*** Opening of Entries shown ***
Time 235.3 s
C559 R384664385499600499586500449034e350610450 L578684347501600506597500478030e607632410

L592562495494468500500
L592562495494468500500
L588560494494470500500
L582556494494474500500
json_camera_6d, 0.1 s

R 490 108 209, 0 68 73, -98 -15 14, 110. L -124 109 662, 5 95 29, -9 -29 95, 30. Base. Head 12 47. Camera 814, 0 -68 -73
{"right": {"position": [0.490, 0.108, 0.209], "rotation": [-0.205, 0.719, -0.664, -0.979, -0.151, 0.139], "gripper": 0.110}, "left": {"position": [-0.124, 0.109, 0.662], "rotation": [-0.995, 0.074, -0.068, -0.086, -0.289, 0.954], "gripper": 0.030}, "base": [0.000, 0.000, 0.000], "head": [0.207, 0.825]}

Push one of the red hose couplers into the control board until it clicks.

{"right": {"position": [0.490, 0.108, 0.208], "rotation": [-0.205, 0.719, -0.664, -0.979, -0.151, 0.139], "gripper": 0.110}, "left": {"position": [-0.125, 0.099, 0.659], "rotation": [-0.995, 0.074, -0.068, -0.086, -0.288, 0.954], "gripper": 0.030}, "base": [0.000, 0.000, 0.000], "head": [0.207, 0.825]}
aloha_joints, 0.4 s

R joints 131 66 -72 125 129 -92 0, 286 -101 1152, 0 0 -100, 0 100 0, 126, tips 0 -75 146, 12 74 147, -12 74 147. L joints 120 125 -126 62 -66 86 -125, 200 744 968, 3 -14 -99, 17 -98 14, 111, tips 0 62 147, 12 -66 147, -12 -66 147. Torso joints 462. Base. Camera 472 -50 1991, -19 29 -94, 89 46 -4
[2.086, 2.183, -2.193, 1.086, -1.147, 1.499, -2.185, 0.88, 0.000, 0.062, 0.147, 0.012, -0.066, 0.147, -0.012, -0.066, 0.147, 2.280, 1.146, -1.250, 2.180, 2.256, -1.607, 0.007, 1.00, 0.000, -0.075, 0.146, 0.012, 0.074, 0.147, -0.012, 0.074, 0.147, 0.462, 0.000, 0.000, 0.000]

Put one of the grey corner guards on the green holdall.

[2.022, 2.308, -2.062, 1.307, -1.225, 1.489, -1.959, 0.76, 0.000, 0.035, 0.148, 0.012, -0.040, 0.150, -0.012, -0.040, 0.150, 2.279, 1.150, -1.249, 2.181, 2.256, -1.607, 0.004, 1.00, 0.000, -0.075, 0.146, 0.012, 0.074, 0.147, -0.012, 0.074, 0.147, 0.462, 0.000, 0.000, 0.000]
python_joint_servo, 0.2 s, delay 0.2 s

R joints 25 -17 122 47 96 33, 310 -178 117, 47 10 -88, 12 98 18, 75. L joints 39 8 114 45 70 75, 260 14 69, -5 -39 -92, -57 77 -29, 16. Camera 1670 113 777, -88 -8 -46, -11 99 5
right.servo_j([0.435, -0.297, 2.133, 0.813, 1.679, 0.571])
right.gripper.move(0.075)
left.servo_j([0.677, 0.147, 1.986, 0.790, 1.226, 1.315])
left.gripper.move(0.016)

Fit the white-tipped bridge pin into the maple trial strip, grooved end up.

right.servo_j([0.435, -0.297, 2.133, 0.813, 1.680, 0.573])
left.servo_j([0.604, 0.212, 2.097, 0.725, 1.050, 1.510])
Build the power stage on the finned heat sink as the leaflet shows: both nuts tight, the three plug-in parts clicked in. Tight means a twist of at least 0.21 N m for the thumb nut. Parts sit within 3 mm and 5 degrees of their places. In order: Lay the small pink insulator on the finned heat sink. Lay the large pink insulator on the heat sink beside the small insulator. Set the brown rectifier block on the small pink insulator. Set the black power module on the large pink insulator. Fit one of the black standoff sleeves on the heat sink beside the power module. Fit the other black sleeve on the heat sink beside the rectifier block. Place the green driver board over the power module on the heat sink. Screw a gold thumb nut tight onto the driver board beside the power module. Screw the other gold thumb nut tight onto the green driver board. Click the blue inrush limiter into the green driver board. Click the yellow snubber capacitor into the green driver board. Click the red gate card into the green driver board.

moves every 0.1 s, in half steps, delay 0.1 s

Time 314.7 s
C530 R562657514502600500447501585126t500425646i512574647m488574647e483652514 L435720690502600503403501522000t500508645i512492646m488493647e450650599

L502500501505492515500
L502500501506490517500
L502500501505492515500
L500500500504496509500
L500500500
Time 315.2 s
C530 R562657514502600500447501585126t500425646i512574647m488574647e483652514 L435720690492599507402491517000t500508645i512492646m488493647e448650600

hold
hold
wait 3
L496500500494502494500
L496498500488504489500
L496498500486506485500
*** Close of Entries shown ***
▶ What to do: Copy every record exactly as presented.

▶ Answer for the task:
Time 235.3 s
C559 R384664385499600499586500449034e350610450 L578684347501600506597500478030e607632410

L592562495494468500500
L592562495494468500500
L588560494494470500500
L582556494494474500500
json_camera_6d, 0.1 s

R 490 108 209, 0 68 73, -98 -15 14, 110. L -124 109 662, 5 95 29, -9 -29 95, 30. Base. Head 12 47. Camera 814, 0 -68 -73
{"right": {"position": [0.490, 0.108, 0.209], "rotation": [-0.205, 0.719, -0.664, -0.979, -0.151, 0.139], "gripper": 0.110}, "left": {"position": [-0.124, 0.109, 0.662], "rotation": [-0.995, 0.074, -0.068, -0.086, -0.289, 0.954], "gripper": 0.030}, "base": [0.000, 0.000, 0.000], "head": [0.207, 0.825]}

Push one of the red hose couplers into the control board until it clicks.

{"right": {"position": [0.490, 0.108, 0.208], "rotation": [-0.205, 0.719, -0.664, -0.979, -0.151, 0.139], "gripper": 0.110}, "left": {"position": [-0.125, 0.099, 0.659], "rotation": [-0.995, 0.074, -0.068, -0.086, -0.288, 0.954], "gripper": 0.030}, "base": [0.000, 0.000, 0.000], "head": [0.207, 0.825]}
aloha_joints, 0.4 s

R joints 131 66 -72 125 129 -92 0, 286 -101 1152, 0 0 -100, 0 100 0, 126, tips 0 -75 146, 12 74 147, -12 74 147. L joints 120 125 -126 62 -66 86 -125, 200 744 968, 3 -14 -99, 17 -98 14, 111, tips 0 62 147, 12 -66 147, -12 -66 147. Torso joints 462. Base. Camera 472 -50 1991, -19 29 -94, 89 46 -4
[2.086, 2.183, -2.193, 1.086, -1.147, 1.499, -2.185, 0.88, 0.000, 0.062, 0.147, 0.012, -0.066, 0.147, -0.012, -0.066, 0.147, 2.280, 1.146, -1.250, 2.180, 2.256, -1.607, 0.007, 1.00, 0.000, -0.075, 0.146, 0.012, 0.074, 0.147, -0.012, 0.074, 0.147, 0.462, 0.000, 0.000, 0.000]

Put one of the grey corner guards on the green holdall.

[2.022, 2.308, -2.062, 1.307, -1.225, 1.489, -1.959, 0.76, 0.000, 0.035, 0.148, 0.012, -0.040, 0.150, -0.012, -0.040, 0.150, 2.279, 1.150, -1.249, 2.181, 2.256, -1.607, 0.004, 1.00, 0.000, -0.075, 0.146, 0.012, 0.074, 0.147, -0.012, 0.074, 0.147, 0.462, 0.000, 0.000, 0.000]
python_joint_servo, 0.2 s, delay 0.2 s

R joints 25 -17 122 47 96 33, 310 -178 117, 47 10 -88, 12 98 18, 75. L joints 39 8 114 45 70 75, 260 14 69, -5 -39 -92, -57 77 -29, 16. Camera 1670 113 777, -88 -8 -46, -11 99 5
right.servo_j([0.435, -0.297, 2.133, 0.813, 1.679, 0.571])
right.gripper.move(0.075)
left.servo_j([0.677, 0.147, 1.986, 0.790, 1.226, 1.315])
left.gripper.move(0.016)

Fit the white-tipped bridge pin into the maple trial strip, grooved end up.

right.servo_j([0.435, -0.297, 2.133, 0.813, 1.680, 0.573])
left.servo_j([0.604, 0.212, 2.097, 0.725, 1.050, 1.510])
Build the power stage on the finned heat sink as the leaflet shows: both nuts tight, the three plug-in parts clicked in. Tight means a twist of at least 0.21 N m for the thumb nut. Parts sit within 3 mm and 5 degrees of their places. In order: Lay the small pink insulator on the finned heat sink. Lay the large pink insulator on the heat sink beside the small insulator. Set the brown rectifier block on the small pink insulator. Set the black power module on the large pink insulator. Fit one of the black standoff sleeves on the heat sink beside the power module. Fit the other black sleeve on the heat sink beside the rectifier block. Place the green driver board over the power module on the heat sink. Screw a gold thumb nut tight onto the driver board beside the power module. Screw the other gold thumb nut tight onto the green driver board. Click the blue inrush limiter into the green driver board. Click the yellow snubber capacitor into the green driver board. Click the red gate card into the green driver board.

moves every 0.1 s, in half steps, delay 0.1 s

Time 314.7 s
C530 R562657514502600500447501585126t500425646i512574647m488574647e483652514 L435720690502600503403501522000t500508645i512492646m488493647e450650599

L502500501505492515500
L502500501506490517500
L502500501505492515500
L500500500504496509500
L500500500
Time 315.2 s
C530 R562657514502600500447501585126t500425646i512574647m488574647e483652514 L435720690492599507402491517000t500508645i512492646m488493647e448650600

hold
hold
wait 3
L496500500494502494500
L496498500488504489500
L496498500486506485500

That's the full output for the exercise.